El viaje en coche de Chicago a San Luis les llevó casi siete horas. Era el lunes anterior a Navidad, por lo que las autopistas estaban a rebosar y la nieve, que había hecho su entrada triunfal desde el este, ralentizaba la marcha y les hacía ir a paso de tortuga. En la parte de atrás del Cadillac de Doc, Marge intentaba mantener una voz alegre y animada. Atiborró a los niños de caramelos y juguetes que había comprado para el viaje, pero ellos respondían con miradas desconcertadas. Arrojados a un mundo desconocido donde ardían luces brillantes, las multitudes se atropellaban, las voces retumbaban por los altavoces del aeropuerto y los coches y los aviones llenaban el universo de ruido y prisa, los niños querían volver al convento —porque daban por hecho que volverían—, aunque Anthony tenía la horrible sensación de que su nueva situación iba a ser permanente.
Marge entendía por lo que estaban pasando, pero aquel día tampoco estaba siendo fácil para ella. Mientras los observaba allí sentados, taciturnos y serios, de pronto todo pareció estar en peligro. La mente se le llenó de molestas y aterradoras dudas. «¿Sería aquello un grave error? ¿Qué diría Doc ahora?».
Echó un vistazo al retrovisor y vio los ojos de su marido centrados en la carretera. Parecía que se estaba tomando las cosas bien, al menos de momento: no se había quejado por tener que ir sentado solo delante, ni por la conducción, ni por el tiempo. Simplemente mantenía la mirada al frente mientras tarareaba al son de las melodías de los programas y de la música ligera que le gustaba escuchar en la radio. Anthony y Mary lo miraban con aprensiva curiosidad. En el mundo exclusivamente femenino del convento, los hombres eran un fenómeno exótico y ninguno de ellos sabía qué pensar de él. Los rasgos masculinos de Doc y su mirada dura como el pedernal parecían severos e imponentes, y aquella palabra que no paraban de escuchar, «padre», les resultaba extraña e incomprensible.
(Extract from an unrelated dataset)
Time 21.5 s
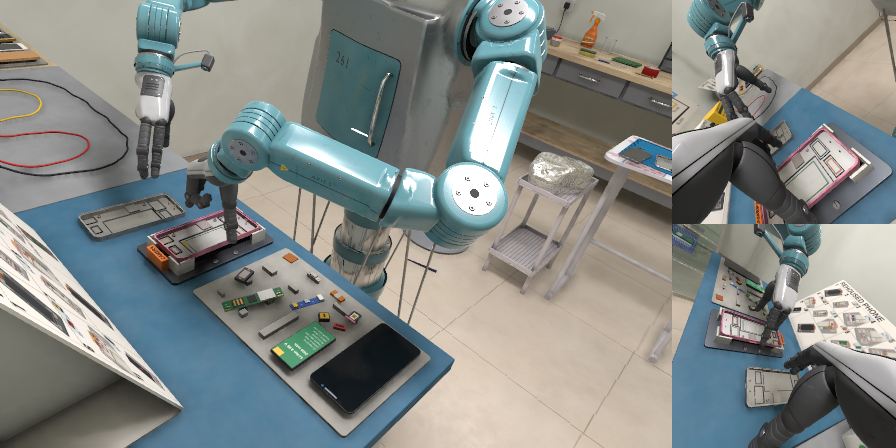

El labio inferior de Mary estaba empezando a temblar y Marge sintió pánico ante la perspectiva de que se pusiera a berrear. Doc odiaba el ruido y no quería molestarlo mientras conducía. Echó un poco de Fanta en un vaso y se lo ofreció a Mary, que se atragantó con aquella cosa dulce e inesperadamente efervescente. Con un chillido tiró el vaso sobre el asiento mientras Marge miraba horrorizada cómo el líquido empapaba la inmaculada tapicería beige del Cadillac y dibujaba una línea de un vivo color naranja. Al ver la cara de Marge, Anthony sacó un pañuelito del bolsillo e intentó febrilmente limpiar aquel desastre, pero era demasiado tarde.
—¿Qué demonios pasa ahí atrás? ¿Qué hacen esos niños? —rugió Doc, lo que hizo que Mary rompiera a llorar de forma incontrolable con unos gritos ensordecedores.
Después de que pasara lo peor, una calma tensa y muda se apoderó del coche. Los cuatro —incluida la pequeña Mary— sabían que algo malo había sucedido, algo peor que una simple mancha de Fanta, y lo cierto era que nadie sabía cómo arreglarlo.